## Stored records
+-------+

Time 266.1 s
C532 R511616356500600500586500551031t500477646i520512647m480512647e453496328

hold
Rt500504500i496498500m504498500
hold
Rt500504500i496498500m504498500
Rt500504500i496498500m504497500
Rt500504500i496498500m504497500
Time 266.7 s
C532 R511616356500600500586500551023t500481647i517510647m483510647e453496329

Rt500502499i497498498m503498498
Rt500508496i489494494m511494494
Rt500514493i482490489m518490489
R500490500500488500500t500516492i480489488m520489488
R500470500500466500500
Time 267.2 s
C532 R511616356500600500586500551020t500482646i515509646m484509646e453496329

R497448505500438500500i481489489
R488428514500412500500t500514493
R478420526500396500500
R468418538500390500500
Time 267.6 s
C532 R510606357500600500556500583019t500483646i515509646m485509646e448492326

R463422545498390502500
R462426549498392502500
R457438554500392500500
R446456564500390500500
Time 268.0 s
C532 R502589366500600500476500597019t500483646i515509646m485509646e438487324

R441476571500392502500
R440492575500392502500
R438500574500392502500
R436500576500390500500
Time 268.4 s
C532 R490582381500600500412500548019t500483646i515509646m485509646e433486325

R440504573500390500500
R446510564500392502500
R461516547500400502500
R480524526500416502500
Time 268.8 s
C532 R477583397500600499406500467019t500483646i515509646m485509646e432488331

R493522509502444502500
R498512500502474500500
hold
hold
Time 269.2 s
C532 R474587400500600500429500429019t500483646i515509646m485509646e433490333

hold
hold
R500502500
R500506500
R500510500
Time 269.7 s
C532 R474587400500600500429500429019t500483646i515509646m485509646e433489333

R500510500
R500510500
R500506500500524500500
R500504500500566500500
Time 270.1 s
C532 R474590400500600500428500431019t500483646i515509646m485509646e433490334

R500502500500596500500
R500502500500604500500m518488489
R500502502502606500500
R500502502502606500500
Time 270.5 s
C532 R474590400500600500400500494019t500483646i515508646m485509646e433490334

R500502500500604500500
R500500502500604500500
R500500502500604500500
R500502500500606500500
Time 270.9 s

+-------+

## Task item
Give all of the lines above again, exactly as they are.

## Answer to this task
Time 266.1 s
C532 R511616356500600500586500551031t500477646i520512647m480512647e453496328

hold
Rt500504500i496498500m504498500
hold
Rt500504500i496498500m504498500
Rt500504500i496498500m504497500
Rt500504500i496498500m504497500
Time 266.7 s
C532 R511616356500600500586500551023t500481647i517510647m483510647e453496329

Rt500502499i497498498m503498498
Rt500508496i489494494m511494494
Rt500514493i482490489m518490489
R500490500500488500500t500516492i480489488m520489488
R500470500500466500500
Time 267.2 s
C532 R511616356500600500586500551020t500482646i515509646m484509646e453496329

R497448505500438500500i481489489
R488428514500412500500t500514493
R478420526500396500500
R468418538500390500500
Time 267.6 s
C532 R510606357500600500556500583019t500483646i515509646m485509646e448492326

R463422545498390502500
R462426549498392502500
R457438554500392500500
R446456564500390500500
Time 268.0 s
C532 R502589366500600500476500597019t500483646i515509646m485509646e438487324

R441476571500392502500
R440492575500392502500
R438500574500392502500
R436500576500390500500
Time 268.4 s
C532 R490582381500600500412500548019t500483646i515509646m485509646e433486325

R440504573500390500500
R446510564500392502500
R461516547500400502500
R480524526500416502500
Time 268.8 s
C532 R477583397500600499406500467019t500483646i515509646m485509646e432488331

R493522509502444502500
R498512500502474500500
hold
hold
Time 269.2 s
C532 R474587400500600500429500429019t500483646i515509646m485509646e433490333

hold
hold
R500502500
R500506500
R500510500
Time 269.7 s
C532 R474587400500600500429500429019t500483646i515509646m485509646e433489333

R500510500
R500510500
R500506500500524500500
R500504500500566500500
Time 270.1 s
C532 R474590400500600500428500431019t500483646i515509646m485509646e433490334

R500502500500596500500
R500502500500604500500m518488489
R500502502502606500500
R500502502502606500500
Time 270.5 s
C532 R474590400500600500400500494019t500483646i515508646m485509646e433490334

R500502500500604500500
R500500502500604500500
R500500502500604500500
R500502500500606500500
Time 270.9 s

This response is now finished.